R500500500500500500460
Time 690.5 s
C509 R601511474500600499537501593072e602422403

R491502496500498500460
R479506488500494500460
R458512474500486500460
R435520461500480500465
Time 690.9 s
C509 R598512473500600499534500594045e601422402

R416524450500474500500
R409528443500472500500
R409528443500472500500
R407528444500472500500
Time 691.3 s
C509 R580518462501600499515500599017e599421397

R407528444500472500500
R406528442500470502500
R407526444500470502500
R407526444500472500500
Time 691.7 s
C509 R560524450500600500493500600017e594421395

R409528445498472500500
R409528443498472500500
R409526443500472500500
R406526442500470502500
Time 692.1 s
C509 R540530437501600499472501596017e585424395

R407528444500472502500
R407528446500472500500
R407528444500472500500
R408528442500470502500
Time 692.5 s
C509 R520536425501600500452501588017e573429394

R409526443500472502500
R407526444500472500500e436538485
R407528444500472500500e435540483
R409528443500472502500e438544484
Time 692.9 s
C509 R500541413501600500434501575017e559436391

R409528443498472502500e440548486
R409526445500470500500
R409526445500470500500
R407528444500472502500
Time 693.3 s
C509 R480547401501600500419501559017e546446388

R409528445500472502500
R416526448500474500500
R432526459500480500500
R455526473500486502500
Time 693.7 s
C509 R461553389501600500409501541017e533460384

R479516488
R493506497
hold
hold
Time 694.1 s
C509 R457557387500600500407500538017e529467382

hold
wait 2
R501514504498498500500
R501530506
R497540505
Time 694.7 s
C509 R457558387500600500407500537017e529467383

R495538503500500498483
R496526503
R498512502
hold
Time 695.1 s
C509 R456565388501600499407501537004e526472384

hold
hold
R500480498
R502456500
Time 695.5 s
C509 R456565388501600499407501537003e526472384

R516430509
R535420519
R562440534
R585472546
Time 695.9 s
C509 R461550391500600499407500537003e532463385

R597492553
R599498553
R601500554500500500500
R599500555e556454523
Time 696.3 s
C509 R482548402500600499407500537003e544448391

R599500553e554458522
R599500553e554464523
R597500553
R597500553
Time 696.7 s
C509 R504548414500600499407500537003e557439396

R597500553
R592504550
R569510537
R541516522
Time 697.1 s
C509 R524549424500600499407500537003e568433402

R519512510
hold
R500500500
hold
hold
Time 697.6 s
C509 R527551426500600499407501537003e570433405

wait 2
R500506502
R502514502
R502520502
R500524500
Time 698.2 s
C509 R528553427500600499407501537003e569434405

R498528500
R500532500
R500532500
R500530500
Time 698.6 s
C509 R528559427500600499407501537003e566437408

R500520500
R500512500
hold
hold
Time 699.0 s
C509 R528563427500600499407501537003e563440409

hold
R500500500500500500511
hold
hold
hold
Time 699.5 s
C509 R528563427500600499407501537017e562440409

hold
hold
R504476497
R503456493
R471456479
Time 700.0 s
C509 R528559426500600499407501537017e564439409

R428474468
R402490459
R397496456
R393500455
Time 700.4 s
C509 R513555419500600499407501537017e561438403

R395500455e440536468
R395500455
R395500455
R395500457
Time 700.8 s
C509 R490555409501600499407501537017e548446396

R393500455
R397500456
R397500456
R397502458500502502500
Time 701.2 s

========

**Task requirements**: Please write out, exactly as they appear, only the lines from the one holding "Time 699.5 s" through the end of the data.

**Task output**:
Time 699.5 s
C509 R528563427500600499407501537017e562440409

hold
hold
R504476497
R503456493
R471456479
Time 700.0 s
C509 R528559426500600499407501537017e564439409

R428474468
R402490459
R397496456
R393500455
Time 700.4 s
C509 R513555419500600499407501537017e561438403

R395500455e440536468
R395500455
R395500455
R395500457
Time 700.8 s
C509 R490555409501600499407501537017e548446396

R393500455
R397500456
R397500456
R397502458500502502500
Time 701.2 s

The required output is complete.